Yaklaşık 20 yıldır meskenlerdeki gerçek tozu inceleyen Dyson, konut tozunun karmaşık matrisini anlayarak elektrikli süpürgelerin meskenlerdeki şartlarla daha düzgün başa çıkmalarını sağlıyor. Dyson mühendisleri, sırf bakılırsabildiğimiz tozu değil, bakılırsamediğimiz tozu da yakaladığımızdan emin olmak için kullanılan filtre ve contaları geliştirmek için çalışıyor. Toplanan tozun ve kirin süpürge haznesinde kaldığından ve meskene geri bırakılmadığından emin olmaya odaklanarak konutları pak ve hijyenik tutmaya yardımcı oluyorlar.
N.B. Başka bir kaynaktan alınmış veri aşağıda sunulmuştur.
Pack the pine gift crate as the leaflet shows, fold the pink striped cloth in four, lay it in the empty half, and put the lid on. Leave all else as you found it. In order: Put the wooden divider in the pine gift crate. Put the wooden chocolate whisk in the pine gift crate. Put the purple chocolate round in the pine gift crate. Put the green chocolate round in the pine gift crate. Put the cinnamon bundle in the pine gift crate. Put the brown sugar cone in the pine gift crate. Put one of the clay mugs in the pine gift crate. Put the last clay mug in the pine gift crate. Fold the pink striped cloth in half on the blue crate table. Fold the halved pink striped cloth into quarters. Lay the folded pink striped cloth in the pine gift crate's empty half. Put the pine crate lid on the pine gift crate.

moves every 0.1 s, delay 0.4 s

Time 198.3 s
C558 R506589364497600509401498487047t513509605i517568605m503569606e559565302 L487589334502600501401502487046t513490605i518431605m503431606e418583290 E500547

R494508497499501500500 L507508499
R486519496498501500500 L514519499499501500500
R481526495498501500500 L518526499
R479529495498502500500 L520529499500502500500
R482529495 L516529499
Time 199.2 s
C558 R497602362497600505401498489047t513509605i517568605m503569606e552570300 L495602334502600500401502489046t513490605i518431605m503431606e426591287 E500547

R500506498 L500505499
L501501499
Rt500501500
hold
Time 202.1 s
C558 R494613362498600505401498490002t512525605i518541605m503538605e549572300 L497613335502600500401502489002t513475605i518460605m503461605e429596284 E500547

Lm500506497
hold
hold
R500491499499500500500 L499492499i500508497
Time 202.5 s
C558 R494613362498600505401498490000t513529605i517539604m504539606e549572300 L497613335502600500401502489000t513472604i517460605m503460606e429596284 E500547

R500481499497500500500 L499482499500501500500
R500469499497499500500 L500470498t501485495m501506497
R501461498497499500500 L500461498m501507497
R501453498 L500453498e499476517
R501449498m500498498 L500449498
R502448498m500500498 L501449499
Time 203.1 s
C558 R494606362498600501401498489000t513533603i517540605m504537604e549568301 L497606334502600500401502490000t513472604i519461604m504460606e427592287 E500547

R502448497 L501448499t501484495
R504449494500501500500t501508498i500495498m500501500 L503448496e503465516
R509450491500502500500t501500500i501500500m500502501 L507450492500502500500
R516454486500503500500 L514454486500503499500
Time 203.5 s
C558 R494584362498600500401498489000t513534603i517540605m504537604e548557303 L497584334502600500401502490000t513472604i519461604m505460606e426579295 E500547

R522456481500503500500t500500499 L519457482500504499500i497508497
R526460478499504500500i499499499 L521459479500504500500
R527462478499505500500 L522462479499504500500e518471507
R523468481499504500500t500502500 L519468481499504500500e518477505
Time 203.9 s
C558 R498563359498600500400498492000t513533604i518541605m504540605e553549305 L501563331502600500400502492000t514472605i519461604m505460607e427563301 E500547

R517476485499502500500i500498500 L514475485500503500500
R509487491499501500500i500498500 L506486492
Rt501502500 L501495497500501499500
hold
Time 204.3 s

Evcil hayvan sahiplerinin de Covid-19’la birlikte paklık yapma konusunda hassas oldukları görülürken, dünya genelindeki meskenlerin yüzde 43’ünde artık bir evcil hayvan yaşıyor. Bu oran Türkiye’de yüzde 47 olarak belirtiliyor. Sadece Birleşik Krallık’ta, 2020’de 3,2 milyon hane yeni bir evcil hayvan sahiplenmiş durumdayken araştırma, her 2 evcil hayvan sahibinden 1’inin evcil hayvanlarının kendi yataklarında uyumasına müsaade verdiğini ortaya koyuyor. Türkiye’de ise iştirakçilerin yüzde 40’ı evcil hayvanının yatakta değil yerde uyuması gerektiğini düşünüyor. birebir vakitte, evcil hayvanların konuta taşıyabilecekleri kirletici ve ziyanlı ögelere dair farkındalık düzeyinin kaygı verecek boyutta düşük olduğu paylaşılıyor.


Stuczen, “bir hayli insan evcil hayvanların üzerinde bulunabilecek öteki parçacıkların farkında olmadığından, tüyleri en göze çarpan sorun olarak pahalandırıyor. Bu parçacıklar mikroskobik boyutta olduğundan, buna fazlaca da şaşırmamak lazım” diyor.